Yo soy el pan de vida.

La palabra «religión» suscita hoy en muchos una actitud defensiva. En bastantes ambientes, el hecho mismo de plantear la cuestión religiosa provoca malestar, silencios evasivos, un desvío hábil de la conversación. Se entiende la religión como un estadio infantil de la humanidad que está siendo ya superado. Algo que pudo tener sentido en otros tiempos pero que, en una sociedad adulta y emancipada, carece ya de todo interés.

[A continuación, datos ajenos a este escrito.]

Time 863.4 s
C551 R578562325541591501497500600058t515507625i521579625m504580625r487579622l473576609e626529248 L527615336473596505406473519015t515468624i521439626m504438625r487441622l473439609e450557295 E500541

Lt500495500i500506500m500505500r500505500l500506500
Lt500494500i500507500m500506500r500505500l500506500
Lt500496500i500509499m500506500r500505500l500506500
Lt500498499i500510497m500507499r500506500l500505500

Creer en Dios, orar, alimentar una esperanza final son, para muchos, un modo de comportarse que puede ser tolerado, pero que es indigno de personas inteligentes y progresistas. Cualquier ocasión parece buena para trivializar o ridiculizar lo religioso, incluso, desde los medios públicos de comunicación. Se diría que la religión es algo superfluo e inútil. Lo realmente importante y decisivo pertenece a otra esfera: la del desarrollo técnico y la productividad económica. A lo largo de estos últimos años ha ido creciendo entre nosotros la opinión de que una sociedad industrial moderna no necesita ya de religión pues es capaz de resolver por sí misma sus problemas de manera racional y científica. Sin embargo, este optimismo «a-religioso» no termina de ser confirmado por los hechos. Los hombres viven casi exclusivamente para el trabajo y para el consumismo durante su tiempo libre, pero «ese pan» no llena satisfactoriamente su vida.

El lugar que ocupaba anteriormente la fe religiosa ha dejado en muchos hombres y mujeres un vacío difícil de llenar y un hambre que debilita las raíces mismas de su vida. F. Heer habla de «ese gran vacío interior en el que los seres humanos no pueden a la larga vivir sin escoger nuevos dioses, jefes y caudillos carismáticos artificiales». Quizás es el momento de redescubrir que creer en Dios significa ser libre para amar la vida hasta el final. Ser capaz de buscar la salvación total sin quedarse satisfecho con una vida fragmentada. Mantener la inquietud de la verdad absoluta sin contentarse con la apariencia superficial de las cosas. Buscar nuestra religación con el Trascendente dando un sentido último a nuestro vivir diario.

Cuando se viven días, semanas y años enteros, sin vivir de verdad, sólo con la preocupación de «seguir funcionando», no debería de pasar inadvertida la invitación interpeladora de Jesús: «Yo soy el pan de vida».